- Directed by: Brian Trenchard-Smith
- Starring: Grant Page Angela Mao George Lazenby
- Release date: 1974;
- Running time: 72 minutes
- Country: Australia
- Language: English
- Budget: A$13,000
- Box office: A$18,000

= Kung Fu Killers =

Kung Fu Killers is a 1974 Australian documentary directed by Brian Trenchard-Smith.

== Plot ==
Australian stuntman Grant Page travels to Hong Kong to find Bruce Lee's successor and looks at the cultural phenomenon that Asian martial arts has become in the West. He talks to actors such as Angela Mao, Stuart Whitman and George Lazenby – who were all making movies in Hong Kong at the time – and fights Carter Wong twice.

== Production ==
Brian Trenchard Smith had made a popular one hour documentary World of Kung Fu (1973) for Channel Seven, which enabled him to sell this sequel to Channel Nine. Earlier he also had made a documentary The Stuntmen with Grant Page and become his manager; Page was given the lead.

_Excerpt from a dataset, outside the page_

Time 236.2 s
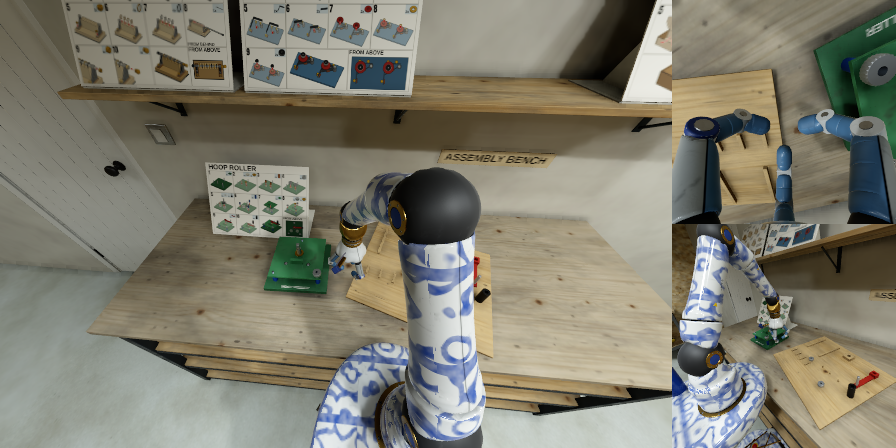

Kung Fu Killers was shot in Hong Kong and featured clips from Golden Harvest movies. This developed contacts that Trenchard Smith later used to make The Man from Hong Kong (1975). He sold the film to Channel Nine for $18,000. Trenchard-Smith later commented that his intentions with the film "were simple":
Commence the process of launching Grant Page to local audiences as an Australian personality with an[sic] unique gift. Have him trigger a lot of Asian action sequences, which were really entertaining. Come in on budget. Turn a profit... Viewed 35 years later, KFK is a long trailer for Asian Cinema masquerading as a Documentary Special. Somewhat scrappy and heavy-handed in places too. But now, with the advantage of 20/20 hindsight, it is a really interesting time capsule. Grant is engaging as ever, and the kung fu combats are lively. Nine made a spectacular promo, and were rewarded with ratings and repeats for a while, particularly in Adelaide, Grant's home town. Mission accomplished.